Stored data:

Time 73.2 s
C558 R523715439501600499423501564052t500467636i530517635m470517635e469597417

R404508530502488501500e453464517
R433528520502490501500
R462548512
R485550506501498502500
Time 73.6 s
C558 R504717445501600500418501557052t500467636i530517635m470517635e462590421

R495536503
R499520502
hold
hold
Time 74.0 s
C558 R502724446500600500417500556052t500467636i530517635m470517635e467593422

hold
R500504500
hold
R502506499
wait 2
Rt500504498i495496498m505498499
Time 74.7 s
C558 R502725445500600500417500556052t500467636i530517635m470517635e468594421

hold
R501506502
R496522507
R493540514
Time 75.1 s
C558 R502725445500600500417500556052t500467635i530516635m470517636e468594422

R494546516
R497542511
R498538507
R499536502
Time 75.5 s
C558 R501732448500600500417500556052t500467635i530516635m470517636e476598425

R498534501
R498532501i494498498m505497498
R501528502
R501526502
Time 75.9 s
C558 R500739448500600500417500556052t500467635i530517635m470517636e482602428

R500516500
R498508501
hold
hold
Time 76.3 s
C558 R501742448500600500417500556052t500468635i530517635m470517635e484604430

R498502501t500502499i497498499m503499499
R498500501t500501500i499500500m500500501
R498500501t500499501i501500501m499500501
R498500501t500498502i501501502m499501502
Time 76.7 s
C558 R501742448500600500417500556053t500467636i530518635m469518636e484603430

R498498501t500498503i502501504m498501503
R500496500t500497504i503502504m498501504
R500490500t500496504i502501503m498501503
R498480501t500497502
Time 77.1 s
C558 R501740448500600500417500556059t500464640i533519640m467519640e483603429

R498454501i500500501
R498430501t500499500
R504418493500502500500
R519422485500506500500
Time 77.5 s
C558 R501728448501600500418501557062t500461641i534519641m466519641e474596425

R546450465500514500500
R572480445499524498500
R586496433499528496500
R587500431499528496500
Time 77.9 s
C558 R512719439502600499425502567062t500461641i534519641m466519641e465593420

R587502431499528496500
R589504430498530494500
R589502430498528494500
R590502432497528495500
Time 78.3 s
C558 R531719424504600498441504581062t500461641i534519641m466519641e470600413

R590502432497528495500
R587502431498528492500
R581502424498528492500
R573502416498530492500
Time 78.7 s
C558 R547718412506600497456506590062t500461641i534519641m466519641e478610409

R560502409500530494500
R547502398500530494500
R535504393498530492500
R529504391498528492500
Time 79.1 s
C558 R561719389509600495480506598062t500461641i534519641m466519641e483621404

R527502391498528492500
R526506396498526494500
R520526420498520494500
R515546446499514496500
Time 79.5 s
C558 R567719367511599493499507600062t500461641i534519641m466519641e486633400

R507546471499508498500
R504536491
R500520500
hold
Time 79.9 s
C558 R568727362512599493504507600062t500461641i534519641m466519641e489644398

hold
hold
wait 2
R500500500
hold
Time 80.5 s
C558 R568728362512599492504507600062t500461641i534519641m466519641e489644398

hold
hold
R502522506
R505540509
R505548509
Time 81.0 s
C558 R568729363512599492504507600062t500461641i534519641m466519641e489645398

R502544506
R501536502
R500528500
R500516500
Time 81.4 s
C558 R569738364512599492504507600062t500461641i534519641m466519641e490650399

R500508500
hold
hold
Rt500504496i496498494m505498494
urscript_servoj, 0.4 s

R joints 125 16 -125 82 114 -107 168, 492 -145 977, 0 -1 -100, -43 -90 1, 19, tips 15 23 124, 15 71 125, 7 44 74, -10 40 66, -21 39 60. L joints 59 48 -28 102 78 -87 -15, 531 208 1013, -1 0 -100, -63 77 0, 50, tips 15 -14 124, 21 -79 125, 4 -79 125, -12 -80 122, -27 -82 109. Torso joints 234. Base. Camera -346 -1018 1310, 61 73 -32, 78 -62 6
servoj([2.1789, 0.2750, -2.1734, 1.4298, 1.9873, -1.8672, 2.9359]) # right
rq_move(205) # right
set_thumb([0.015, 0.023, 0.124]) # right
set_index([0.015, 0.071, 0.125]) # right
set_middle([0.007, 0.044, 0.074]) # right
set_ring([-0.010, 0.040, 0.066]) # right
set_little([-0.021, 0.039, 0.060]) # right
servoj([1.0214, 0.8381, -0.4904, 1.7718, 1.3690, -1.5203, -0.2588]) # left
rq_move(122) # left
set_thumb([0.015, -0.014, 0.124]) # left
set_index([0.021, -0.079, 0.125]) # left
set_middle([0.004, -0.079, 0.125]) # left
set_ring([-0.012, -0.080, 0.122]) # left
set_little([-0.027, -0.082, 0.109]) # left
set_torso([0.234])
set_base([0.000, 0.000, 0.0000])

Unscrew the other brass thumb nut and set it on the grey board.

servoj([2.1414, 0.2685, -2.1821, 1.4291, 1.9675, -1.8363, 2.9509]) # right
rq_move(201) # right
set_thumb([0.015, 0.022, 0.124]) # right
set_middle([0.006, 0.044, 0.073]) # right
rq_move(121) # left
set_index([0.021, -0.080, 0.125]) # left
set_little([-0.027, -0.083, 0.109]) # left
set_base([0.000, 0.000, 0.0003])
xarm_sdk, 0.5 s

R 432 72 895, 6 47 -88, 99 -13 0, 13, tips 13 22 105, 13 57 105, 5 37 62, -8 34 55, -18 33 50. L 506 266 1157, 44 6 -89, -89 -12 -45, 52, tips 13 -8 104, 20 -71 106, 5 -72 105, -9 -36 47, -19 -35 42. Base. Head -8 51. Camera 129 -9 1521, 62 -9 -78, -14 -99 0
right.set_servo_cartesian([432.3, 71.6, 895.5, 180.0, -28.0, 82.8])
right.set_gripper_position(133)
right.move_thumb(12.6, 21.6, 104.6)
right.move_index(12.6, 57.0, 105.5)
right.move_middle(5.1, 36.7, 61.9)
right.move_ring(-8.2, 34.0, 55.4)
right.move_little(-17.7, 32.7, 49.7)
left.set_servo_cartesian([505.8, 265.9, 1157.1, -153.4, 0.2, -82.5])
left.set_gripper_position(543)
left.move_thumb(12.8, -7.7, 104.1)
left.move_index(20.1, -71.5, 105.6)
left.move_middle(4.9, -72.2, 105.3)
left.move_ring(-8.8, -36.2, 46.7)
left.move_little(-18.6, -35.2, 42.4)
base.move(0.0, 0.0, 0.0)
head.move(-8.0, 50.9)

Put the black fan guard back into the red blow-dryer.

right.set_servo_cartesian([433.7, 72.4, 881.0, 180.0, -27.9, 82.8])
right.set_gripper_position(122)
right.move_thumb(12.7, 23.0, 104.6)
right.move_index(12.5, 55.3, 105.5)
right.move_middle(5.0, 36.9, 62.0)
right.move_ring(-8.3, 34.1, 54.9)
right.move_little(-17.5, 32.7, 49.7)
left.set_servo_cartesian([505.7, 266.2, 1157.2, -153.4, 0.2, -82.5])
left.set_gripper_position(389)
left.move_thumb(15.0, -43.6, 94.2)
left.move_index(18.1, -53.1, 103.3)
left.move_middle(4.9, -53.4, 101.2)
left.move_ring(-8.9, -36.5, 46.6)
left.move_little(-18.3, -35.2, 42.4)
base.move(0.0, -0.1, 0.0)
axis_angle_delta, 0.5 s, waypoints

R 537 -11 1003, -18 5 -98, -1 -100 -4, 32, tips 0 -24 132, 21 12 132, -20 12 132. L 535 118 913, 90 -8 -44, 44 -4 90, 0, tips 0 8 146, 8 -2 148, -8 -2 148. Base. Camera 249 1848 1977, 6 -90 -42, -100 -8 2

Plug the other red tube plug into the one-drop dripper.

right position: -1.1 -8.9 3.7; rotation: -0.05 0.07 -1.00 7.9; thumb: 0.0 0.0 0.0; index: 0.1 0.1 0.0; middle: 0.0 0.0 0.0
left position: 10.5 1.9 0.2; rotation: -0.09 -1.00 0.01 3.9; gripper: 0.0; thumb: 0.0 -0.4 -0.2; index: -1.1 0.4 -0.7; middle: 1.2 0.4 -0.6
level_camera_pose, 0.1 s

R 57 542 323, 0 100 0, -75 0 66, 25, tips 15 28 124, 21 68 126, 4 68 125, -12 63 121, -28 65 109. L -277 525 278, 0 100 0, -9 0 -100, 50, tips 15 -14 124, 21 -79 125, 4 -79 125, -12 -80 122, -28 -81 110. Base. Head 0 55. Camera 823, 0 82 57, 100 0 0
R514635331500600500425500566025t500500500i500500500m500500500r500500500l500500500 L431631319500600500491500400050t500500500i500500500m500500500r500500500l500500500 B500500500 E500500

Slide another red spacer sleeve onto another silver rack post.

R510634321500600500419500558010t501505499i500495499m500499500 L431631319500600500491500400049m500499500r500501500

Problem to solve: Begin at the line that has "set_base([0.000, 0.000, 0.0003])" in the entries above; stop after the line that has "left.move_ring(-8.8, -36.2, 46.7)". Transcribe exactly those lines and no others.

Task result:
set_base([0.000, 0.000, 0.0003])
xarm_sdk, 0.5 s

R 432 72 895, 6 47 -88, 99 -13 0, 13, tips 13 22 105, 13 57 105, 5 37 62, -8 34 55, -18 33 50. L 506 266 1157, 44 6 -89, -89 -12 -45, 52, tips 13 -8 104, 20 -71 106, 5 -72 105, -9 -36 47, -19 -35 42. Base. Head -8 51. Camera 129 -9 1521, 62 -9 -78, -14 -99 0
right.set_servo_cartesian([432.3, 71.6, 895.5, 180.0, -28.0, 82.8])
right.set_gripper_position(133)
right.move_thumb(12.6, 21.6, 104.6)
right.move_index(12.6, 57.0, 105.5)
right.move_middle(5.1, 36.7, 61.9)
right.move_ring(-8.2, 34.0, 55.4)
right.move_little(-17.7, 32.7, 49.7)
left.set_servo_cartesian([505.8, 265.9, 1157.1, -153.4, 0.2, -82.5])
left.set_gripper_position(543)
left.move_thumb(12.8, -7.7, 104.1)
left.move_index(20.1, -71.5, 105.6)
left.move_middle(4.9, -72.2, 105.3)
left.move_ring(-8.8, -36.2, 46.7)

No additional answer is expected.